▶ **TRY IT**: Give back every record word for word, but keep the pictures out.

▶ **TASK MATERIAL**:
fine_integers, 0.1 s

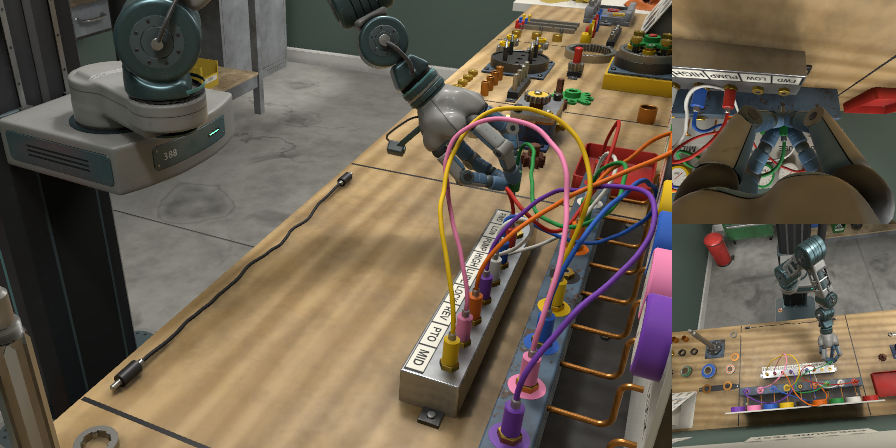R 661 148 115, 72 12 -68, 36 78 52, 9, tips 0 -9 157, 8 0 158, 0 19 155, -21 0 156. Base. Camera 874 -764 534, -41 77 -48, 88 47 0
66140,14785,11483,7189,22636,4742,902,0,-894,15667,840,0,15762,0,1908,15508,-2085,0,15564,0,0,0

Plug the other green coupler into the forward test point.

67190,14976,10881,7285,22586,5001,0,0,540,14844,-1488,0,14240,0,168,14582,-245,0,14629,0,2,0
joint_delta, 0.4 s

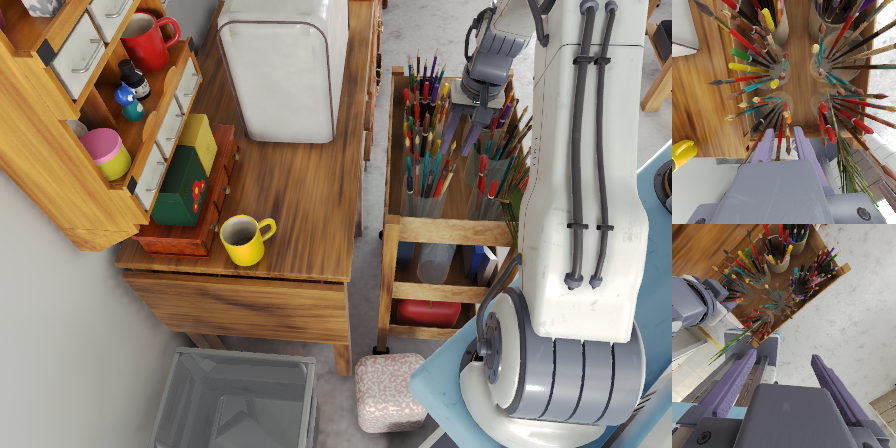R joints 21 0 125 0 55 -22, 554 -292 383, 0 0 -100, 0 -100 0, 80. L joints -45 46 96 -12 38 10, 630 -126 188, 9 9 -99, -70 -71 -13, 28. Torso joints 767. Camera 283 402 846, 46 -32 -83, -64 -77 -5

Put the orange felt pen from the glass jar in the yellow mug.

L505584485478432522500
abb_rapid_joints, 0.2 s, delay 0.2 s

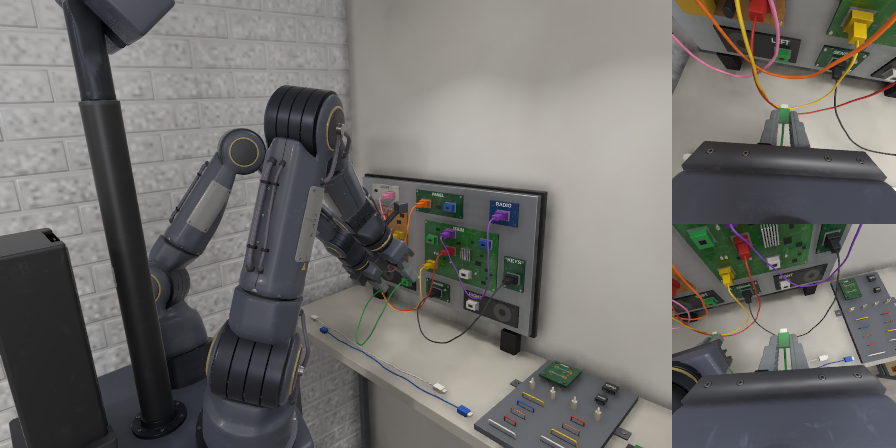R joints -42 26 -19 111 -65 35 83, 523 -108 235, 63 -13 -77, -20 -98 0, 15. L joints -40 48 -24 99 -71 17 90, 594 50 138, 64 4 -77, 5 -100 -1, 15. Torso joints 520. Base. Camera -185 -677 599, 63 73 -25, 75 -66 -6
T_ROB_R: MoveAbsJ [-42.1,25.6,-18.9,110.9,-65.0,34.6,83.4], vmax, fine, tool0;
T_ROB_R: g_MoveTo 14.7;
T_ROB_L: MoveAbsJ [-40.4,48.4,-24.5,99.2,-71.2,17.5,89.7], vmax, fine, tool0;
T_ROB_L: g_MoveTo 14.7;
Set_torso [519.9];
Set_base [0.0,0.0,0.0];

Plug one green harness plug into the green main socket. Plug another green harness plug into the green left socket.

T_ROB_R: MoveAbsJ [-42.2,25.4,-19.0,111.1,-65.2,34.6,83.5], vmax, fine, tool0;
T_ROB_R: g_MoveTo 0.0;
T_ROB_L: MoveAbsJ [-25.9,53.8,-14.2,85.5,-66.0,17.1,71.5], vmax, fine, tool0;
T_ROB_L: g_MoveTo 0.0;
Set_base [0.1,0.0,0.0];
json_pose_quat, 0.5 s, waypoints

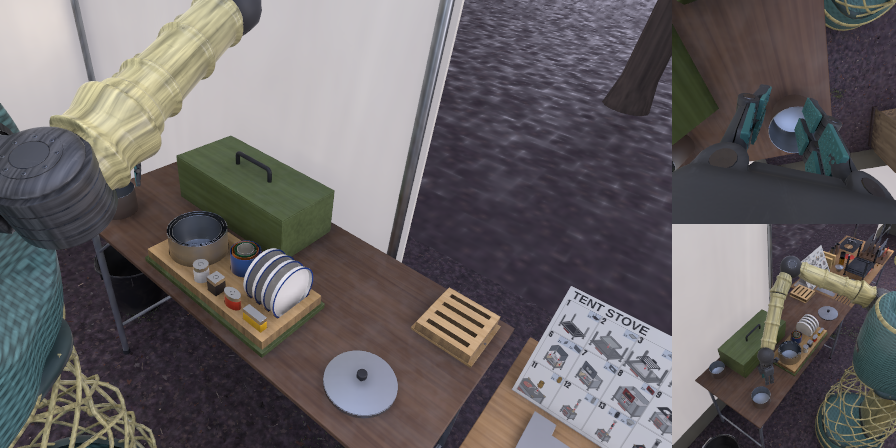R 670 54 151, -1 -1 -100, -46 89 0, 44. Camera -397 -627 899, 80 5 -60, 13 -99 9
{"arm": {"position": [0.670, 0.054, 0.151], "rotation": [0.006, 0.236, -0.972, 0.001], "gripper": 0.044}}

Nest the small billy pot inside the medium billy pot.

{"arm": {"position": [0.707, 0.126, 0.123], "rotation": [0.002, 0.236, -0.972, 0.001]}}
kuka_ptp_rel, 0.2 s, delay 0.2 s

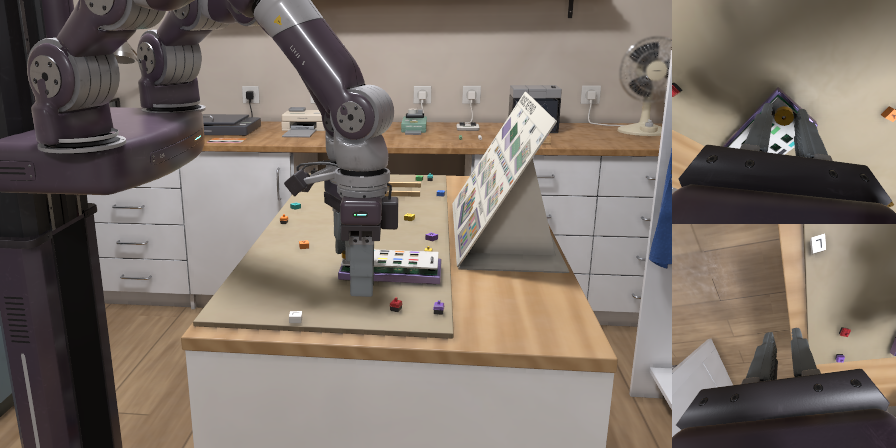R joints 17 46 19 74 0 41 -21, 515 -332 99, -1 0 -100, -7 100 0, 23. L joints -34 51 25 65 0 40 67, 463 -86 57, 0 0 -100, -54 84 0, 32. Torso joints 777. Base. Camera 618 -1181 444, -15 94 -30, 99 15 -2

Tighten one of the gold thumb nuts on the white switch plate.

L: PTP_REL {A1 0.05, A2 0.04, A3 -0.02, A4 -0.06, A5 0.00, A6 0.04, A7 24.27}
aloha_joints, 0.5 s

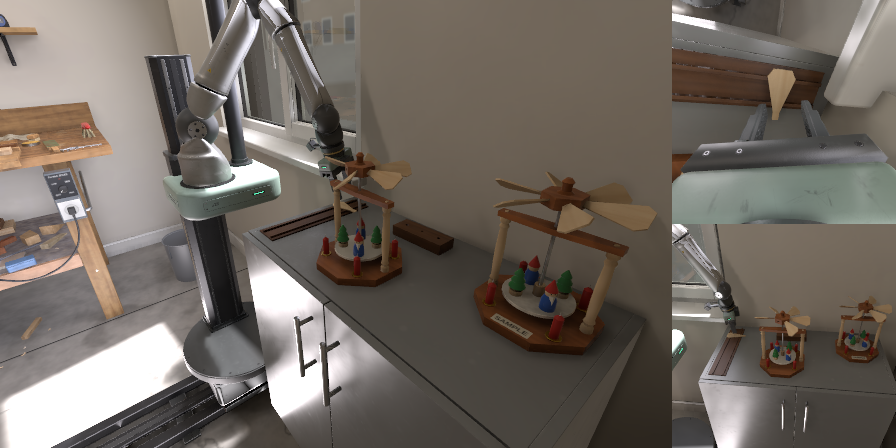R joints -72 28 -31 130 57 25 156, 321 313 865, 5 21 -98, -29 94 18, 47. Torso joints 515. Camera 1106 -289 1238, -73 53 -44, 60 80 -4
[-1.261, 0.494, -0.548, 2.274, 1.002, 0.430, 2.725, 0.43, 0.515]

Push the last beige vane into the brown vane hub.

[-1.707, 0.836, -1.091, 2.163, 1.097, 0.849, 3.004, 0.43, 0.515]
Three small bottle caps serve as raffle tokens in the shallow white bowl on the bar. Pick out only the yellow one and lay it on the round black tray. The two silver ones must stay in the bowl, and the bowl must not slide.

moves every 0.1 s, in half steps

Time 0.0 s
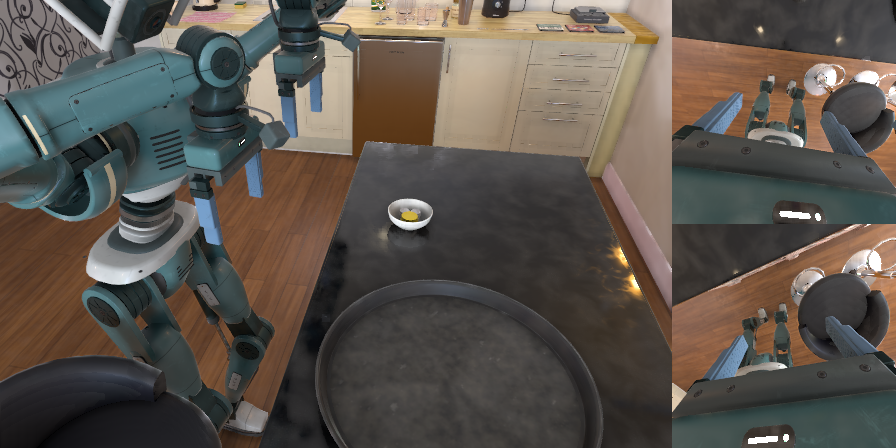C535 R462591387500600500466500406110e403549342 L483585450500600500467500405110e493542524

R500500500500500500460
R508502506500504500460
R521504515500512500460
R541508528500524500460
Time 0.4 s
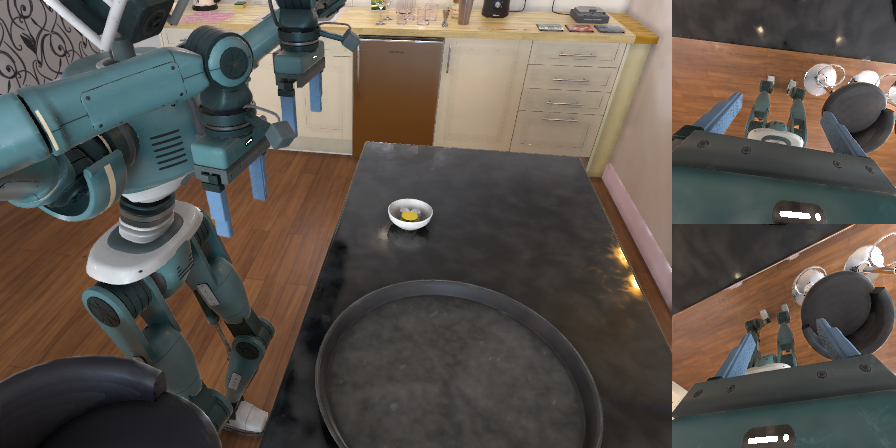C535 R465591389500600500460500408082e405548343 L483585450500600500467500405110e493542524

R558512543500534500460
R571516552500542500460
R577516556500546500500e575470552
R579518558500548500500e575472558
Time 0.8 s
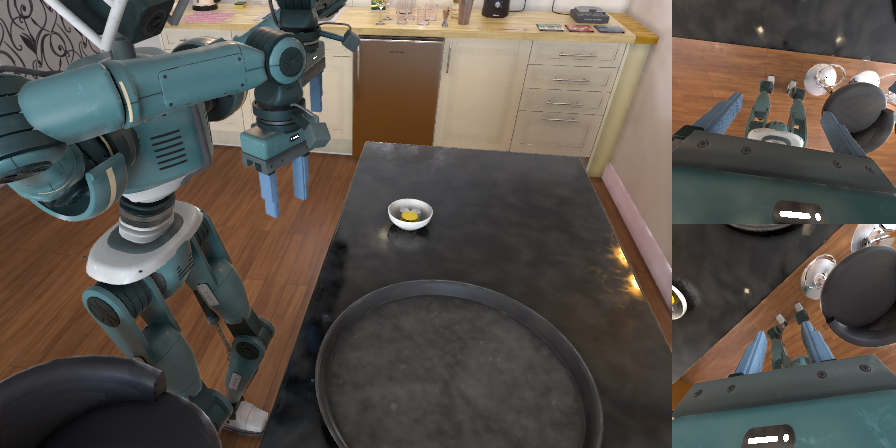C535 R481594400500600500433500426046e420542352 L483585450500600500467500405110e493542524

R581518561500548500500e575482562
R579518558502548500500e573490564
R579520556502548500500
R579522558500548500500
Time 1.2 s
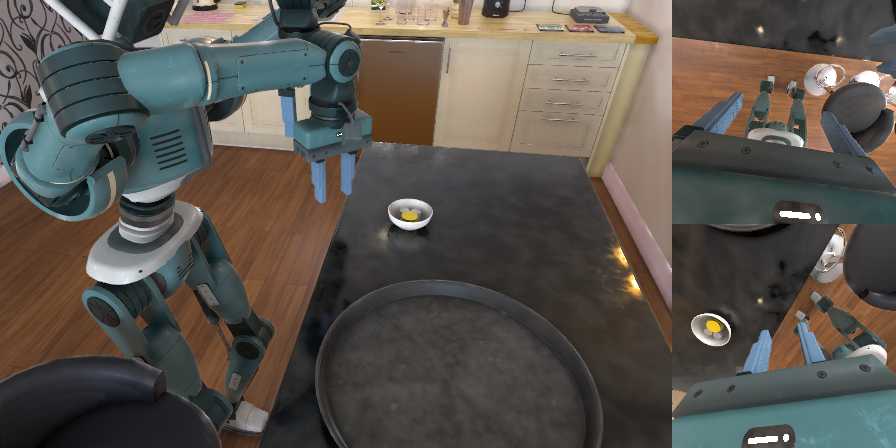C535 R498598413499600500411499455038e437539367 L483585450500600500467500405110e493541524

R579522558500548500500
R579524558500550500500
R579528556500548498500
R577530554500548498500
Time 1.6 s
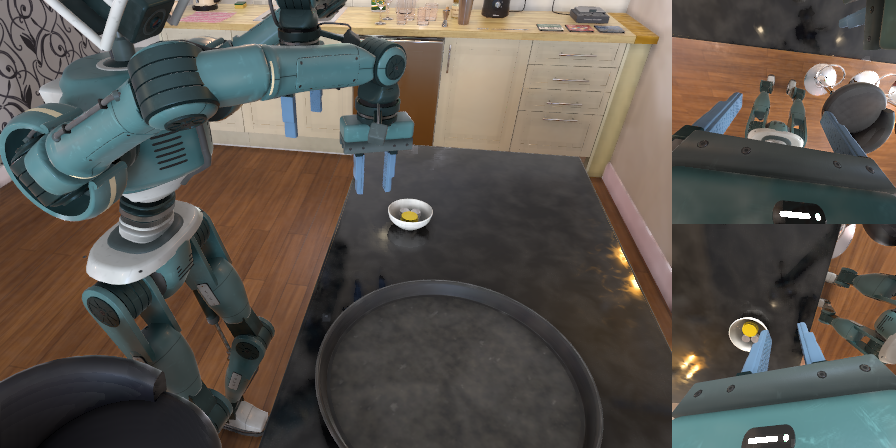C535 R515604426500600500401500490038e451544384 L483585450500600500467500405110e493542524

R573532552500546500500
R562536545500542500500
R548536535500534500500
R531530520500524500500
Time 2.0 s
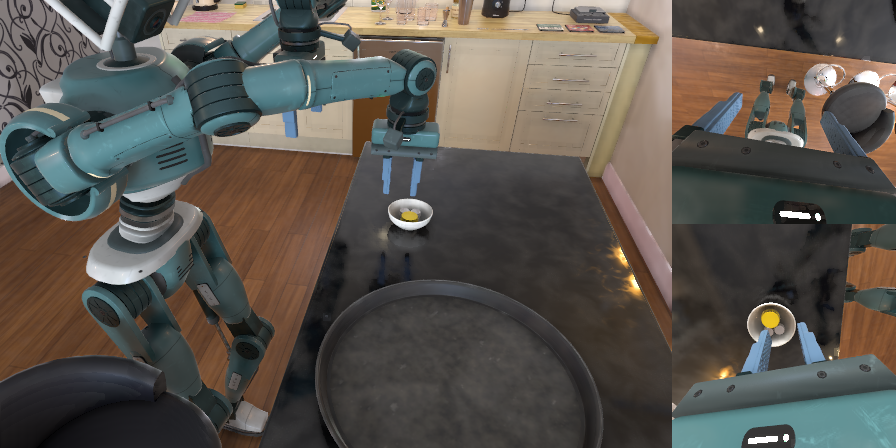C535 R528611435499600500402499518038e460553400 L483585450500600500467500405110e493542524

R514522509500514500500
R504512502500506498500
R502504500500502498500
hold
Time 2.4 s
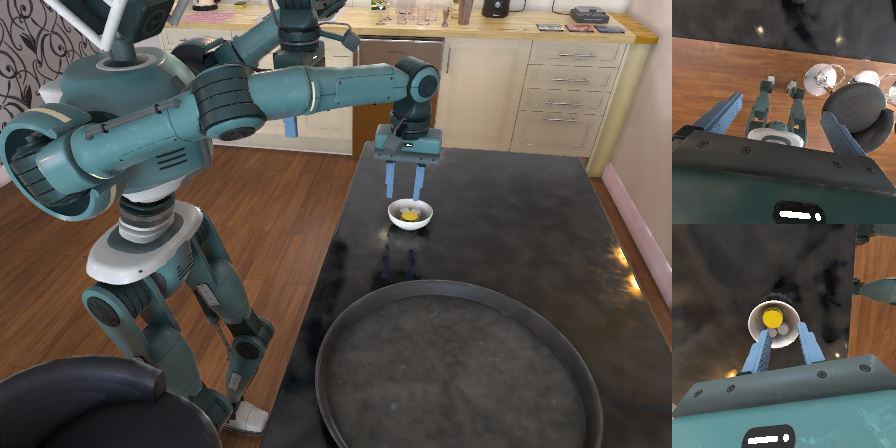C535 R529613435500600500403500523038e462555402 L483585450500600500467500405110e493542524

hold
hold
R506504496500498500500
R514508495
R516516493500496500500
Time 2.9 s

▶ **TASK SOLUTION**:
fine_integers, 0.1 s

R 661 148 115, 72 12 -68, 36 78 52, 9, tips 0 -9 157, 8 0 158, 0 19 155, -21 0 156. Base. Camera 874 -764 534, -41 77 -48, 88 47 0
66140,14785,11483,7189,22636,4742,902,0,-894,15667,840,0,15762,0,1908,15508,-2085,0,15564,0,0,0

Plug the other green coupler into the forward test point.

67190,14976,10881,7285,22586,5001,0,0,540,14844,-1488,0,14240,0,168,14582,-245,0,14629,0,2,0
joint_delta, 0.4 s

R joints 21 0 125 0 55 -22, 554 -292 383, 0 0 -100, 0 -100 0, 80. L joints -45 46 96 -12 38 10, 630 -126 188, 9 9 -99, -70 -71 -13, 28. Torso joints 767. Camera 283 402 846, 46 -32 -83, -64 -77 -5

Put the orange felt pen from the glass jar in the yellow mug.

L505584485478432522500
abb_rapid_joints, 0.2 s, delay 0.2 s

R joints -42 26 -19 111 -65 35 83, 523 -108 235, 63 -13 -77, -20 -98 0, 15. L joints -40 48 -24 99 -71 17 90, 594 50 138, 64 4 -77, 5 -100 -1, 15. Torso joints 520. Base. Camera -185 -677 599, 63 73 -25, 75 -66 -6
T_ROB_R: MoveAbsJ [-42.1,25.6,-18.9,110.9,-65.0,34.6,83.4], vmax, fine, tool0;
T_ROB_R: g_MoveTo 14.7;
T_ROB_L: MoveAbsJ [-40.4,48.4,-24.5,99.2,-71.2,17.5,89.7], vmax, fine, tool0;
T_ROB_L: g_MoveTo 14.7;
Set_torso [519.9];
Set_base [0.0,0.0,0.0];

Plug one green harness plug into the green main socket. Plug another green harness plug into the green left socket.

T_ROB_R: MoveAbsJ [-42.2,25.4,-19.0,111.1,-65.2,34.6,83.5], vmax, fine, tool0;
T_ROB_R: g_MoveTo 0.0;
T_ROB_L: MoveAbsJ [-25.9,53.8,-14.2,85.5,-66.0,17.1,71.5], vmax, fine, tool0;
T_ROB_L: g_MoveTo 0.0;
Set_base [0.1,0.0,0.0];
json_pose_quat, 0.5 s, waypoints

R 670 54 151, -1 -1 -100, -46 89 0, 44. Camera -397 -627 899, 80 5 -60, 13 -99 9
{"arm": {"position": [0.670, 0.054, 0.151], "rotation": [0.006, 0.236, -0.972, 0.001], "gripper": 0.044}}

Nest the small billy pot inside the medium billy pot.

{"arm": {"position": [0.707, 0.126, 0.123], "rotation": [0.002, 0.236, -0.972, 0.001]}}
kuka_ptp_rel, 0.2 s, delay 0.2 s

R joints 17 46 19 74 0 41 -21, 515 -332 99, -1 0 -100, -7 100 0, 23. L joints -34 51 25 65 0 40 67, 463 -86 57, 0 0 -100, -54 84 0, 32. Torso joints 777. Base. Camera 618 -1181 444, -15 94 -30, 99 15 -2

Tighten one of the gold thumb nuts on the white switch plate.

L: PTP_REL {A1 0.05, A2 0.04, A3 -0.02, A4 -0.06, A5 0.00, A6 0.04, A7 24.27}
aloha_joints, 0.5 s

R joints -72 28 -31 130 57 25 156, 321 313 865, 5 21 -98, -29 94 18, 47. Torso joints 515. Camera 1106 -289 1238, -73 53 -44, 60 80 -4
[-1.261, 0.494, -0.548, 2.274, 1.002, 0.430, 2.725, 0.43, 0.515]

Push the last beige vane into the brown vane hub.

[-1.707, 0.836, -1.091, 2.163, 1.097, 0.849, 3.004, 0.43, 0.515]
Three small bottle caps serve as raffle tokens in the shallow white bowl on the bar. Pick out only the yellow one and lay it on the round black tray. The two silver ones must stay in the bowl, and the bowl must not slide.

moves every 0.1 s, in half steps

Time 0.0 s
C535 R462591387500600500466500406110e403549342 L483585450500600500467500405110e493542524

R500500500500500500460
R508502506500504500460
R521504515500512500460
R541508528500524500460
Time 0.4 s
C535 R465591389500600500460500408082e405548343 L483585450500600500467500405110e493542524

R558512543500534500460
R571516552500542500460
R577516556500546500500e575470552
R579518558500548500500e575472558
Time 0.8 s
C535 R481594400500600500433500426046e420542352 L483585450500600500467500405110e493542524

R581518561500548500500e575482562
R579518558502548500500e573490564
R579520556502548500500
R579522558500548500500
Time 1.2 s
C535 R498598413499600500411499455038e437539367 L483585450500600500467500405110e493541524

R579522558500548500500
R579524558500550500500
R579528556500548498500
R577530554500548498500
Time 1.6 s
C535 R515604426500600500401500490038e451544384 L483585450500600500467500405110e493542524

R573532552500546500500
R562536545500542500500
R548536535500534500500
R531530520500524500500
Time 2.0 s
C535 R528611435499600500402499518038e460553400 L483585450500600500467500405110e493542524

R514522509500514500500
R504512502500506498500
R502504500500502498500
hold
Time 2.4 s
C535 R529613435500600500403500523038e462555402 L483585450500600500467500405110e493542524

hold
hold
R506504496500498500500
R514508495
R516516493500496500500
Time 2.9 s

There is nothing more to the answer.